Hit the art museums in Milwaukee and Chicago over two days. The way I do art museums, any museum, is I look at everything. I am tired when I am done. I am definitely arted out. It was useful though.
I had many thoughts, but will only share one tonight, as I am tired. Walking through the South Asian section of the Chicago museum, it hit me that “Art is that which organizes culture”. It does not create it, per se, but it organizes it.
Medieval churches were artworks, as they organized culture. City planning, on this rendering, becomes a type of art, since it organizes culture.
I once dreamed of living in Tibet in an endless winter. We had a shrine (my wife and I) where we had to go down a very narrow, chimney like tunnel, then crawl through a very narrow tunnel, at which point the room appeared, underground, that was spacious.
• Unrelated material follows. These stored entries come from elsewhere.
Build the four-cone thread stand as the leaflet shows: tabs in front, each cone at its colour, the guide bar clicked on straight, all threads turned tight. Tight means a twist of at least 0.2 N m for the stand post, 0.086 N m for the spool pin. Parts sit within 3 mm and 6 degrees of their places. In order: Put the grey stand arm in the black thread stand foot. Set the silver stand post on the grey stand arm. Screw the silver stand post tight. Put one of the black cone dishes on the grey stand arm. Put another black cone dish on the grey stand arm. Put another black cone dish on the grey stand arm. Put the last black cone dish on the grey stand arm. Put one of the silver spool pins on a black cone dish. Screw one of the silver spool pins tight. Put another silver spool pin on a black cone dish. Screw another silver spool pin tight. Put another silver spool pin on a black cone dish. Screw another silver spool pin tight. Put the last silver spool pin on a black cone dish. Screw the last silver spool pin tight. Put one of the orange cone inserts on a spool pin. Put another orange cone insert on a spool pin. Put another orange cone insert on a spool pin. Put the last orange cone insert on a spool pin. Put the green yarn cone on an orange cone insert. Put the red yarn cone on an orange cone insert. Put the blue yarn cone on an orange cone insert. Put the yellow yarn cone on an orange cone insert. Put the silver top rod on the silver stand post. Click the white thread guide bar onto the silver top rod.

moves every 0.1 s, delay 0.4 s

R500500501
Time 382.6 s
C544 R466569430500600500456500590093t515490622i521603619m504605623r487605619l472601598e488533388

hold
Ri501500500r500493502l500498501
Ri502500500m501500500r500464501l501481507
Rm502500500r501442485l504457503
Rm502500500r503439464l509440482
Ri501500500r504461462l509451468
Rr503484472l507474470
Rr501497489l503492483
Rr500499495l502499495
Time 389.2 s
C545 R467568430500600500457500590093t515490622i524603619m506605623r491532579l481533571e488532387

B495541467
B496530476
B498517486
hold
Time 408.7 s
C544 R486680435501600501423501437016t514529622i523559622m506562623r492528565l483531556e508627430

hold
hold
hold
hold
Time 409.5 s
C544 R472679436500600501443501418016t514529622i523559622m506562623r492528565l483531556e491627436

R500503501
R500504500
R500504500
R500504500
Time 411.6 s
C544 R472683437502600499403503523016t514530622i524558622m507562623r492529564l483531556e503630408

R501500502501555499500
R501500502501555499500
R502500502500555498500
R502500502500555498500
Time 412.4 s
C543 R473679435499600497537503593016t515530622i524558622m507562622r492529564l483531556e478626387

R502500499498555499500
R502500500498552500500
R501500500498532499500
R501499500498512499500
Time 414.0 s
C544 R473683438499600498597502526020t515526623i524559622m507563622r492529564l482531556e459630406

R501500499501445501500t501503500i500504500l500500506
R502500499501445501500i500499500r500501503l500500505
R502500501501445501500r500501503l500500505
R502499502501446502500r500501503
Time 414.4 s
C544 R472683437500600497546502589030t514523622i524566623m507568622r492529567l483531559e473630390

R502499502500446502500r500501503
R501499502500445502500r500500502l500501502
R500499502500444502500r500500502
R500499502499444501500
You had to have that sense of contraction to fully appreciate the release. It was dark, too, now that I remember, and only slowly lit by those already there, and of course filled with iconographic images. First time, the tunnel filled you with fear, but the whole gestalt worked at cultivating a state of mind, which is to say a state of culture. It was an artwork.
Speaking and writing, on this rendering, are also acts of art. They organize how we think about ourselves, who we are, what we believe together, and what we want to do and why.
I will offer this as an open question: what has been the organizational effect of most modern art, say since the Cubists?